Not only was Knightmare born of a game, but it also inspired games too. In my online ‘research’, I came across one Kieron Gillen in the wilderness who said, “I dug the [Knightmare] Spectrum arcade/adventure, which strikes me as enormously ahead of its time.” Having never played it, I had a look. The stylings of the game seem detailed and attractive for the era, and there is a good sense of an oppressive, claustrophobic dungeon atmosphere in the graphic design. But it is extremely difficult to play – you can select words to have conversations and perform actions like dig and throw, which it takes a while to get used to, but the puzzles seem obscure. Crucially – it is a single player game, with no one to blame if your candle burns to the wick and you extinguish. You feel as isolated as the little knight you guide through the dungeon, and the small bearded Treguard** avatar that pops up every so often is little comfort.

This has something to tell us about the TV show Knightmare and how revolutionary it was: it was a cooperative computer game before its time. Not only did a player take part in a game environment, interacting directly with the actors, the objects and the doors and corridors, but players also collaborated from outside the game arena, making decisions, giving directions and providing advice over puzzles. Treguard and his helpers would provide hints and assistance. The game was a lesson in communication, problem solving, decisiveness, and how important those skills are. They could be improved throughout the game. Further still, the audience at home were participating by watching, perching on the edge of their seat when spells were being cast. Knightmare had a very low learning curve, and so anyone 12-14 could apply for the show and promptly send their helmed friend into the abyss: it was a new era of gaming for everyone, mass marketed and put on national television where everyone could see.
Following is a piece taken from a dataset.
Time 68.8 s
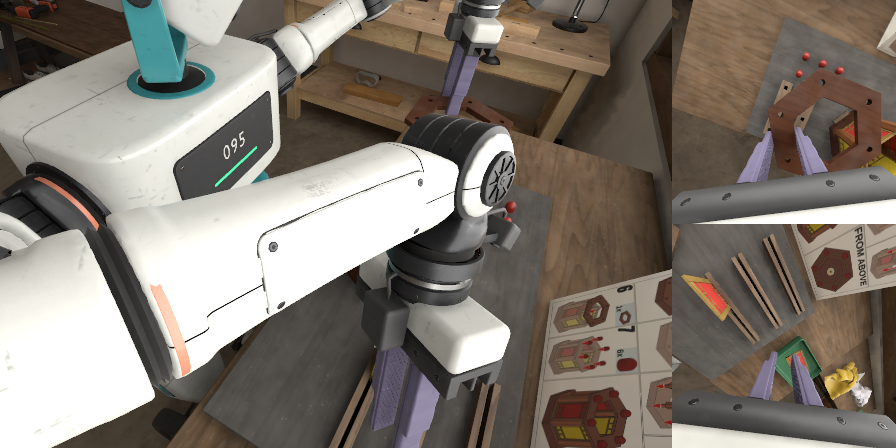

Since Knightmare went off air in 1994, gaming culture hasn’t had such a prominent, prime time slot on British television bar the legendary GamesMaster (Tuesdays at 6.30pm, ended 1998 with heavy heart). And yet, this kind of cooperative, mass spectated, almost crowd-sourced gaming model is something the gaming community are only just coming round to doing today – Starcraft GSL or any broadcast e-sport, Wil Wheaton’s board gaming show, the Yogscast gaming videos – especially the Minecraft ones. We love to participate and spectate and discuss, log in and take part. And the great thing is, with the internet we can all take part in one game of Minecraft or Terraria together. These are the legacies of our collective Knightmares.
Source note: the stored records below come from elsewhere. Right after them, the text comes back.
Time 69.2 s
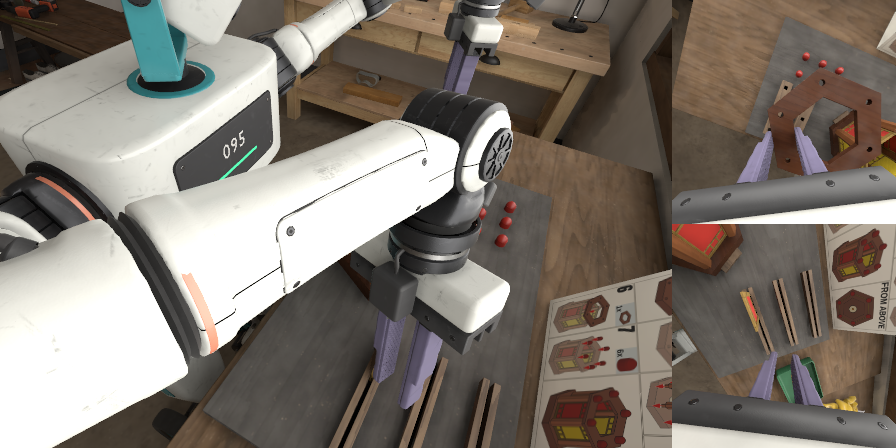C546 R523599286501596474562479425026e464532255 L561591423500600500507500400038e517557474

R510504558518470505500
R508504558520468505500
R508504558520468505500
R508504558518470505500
The only difference is that you make your own dungeon in Minecraft.

I will leave you on that thought, and with my favourite Knightmare clip of all time, the wonderful and infamous ‘Simon, Sidestep To Your Left’.

SPELLCASTING! D-I-S-M-I-S-S

———

Notes:

* An aside. If you were chosen by your school friends to be the dungeoneer: I’m sorry. Your school friends remembered that, unsupervised, you were the kid who used to ram crayons up your nose shortly before devouring a rainbow-assorted selection and crying when your stomach felt like it would explode. What I am saying is that a teenage George W. Bush would be the ideal dungeoneer, and you are the person that most closely approximates him. Every dungeoneer enters a room and asks, “Where am I?” It is all one can do not to yell “YOU’RE IN A FUCKING BLUE SCREEN DUNGEON, MATE.”

**Such a legend was Treguard that he was later invited to do voicework on Peter Molyneux’s Black and White and Fable. (In Fable, his character was called ‘The Guildmaster’.)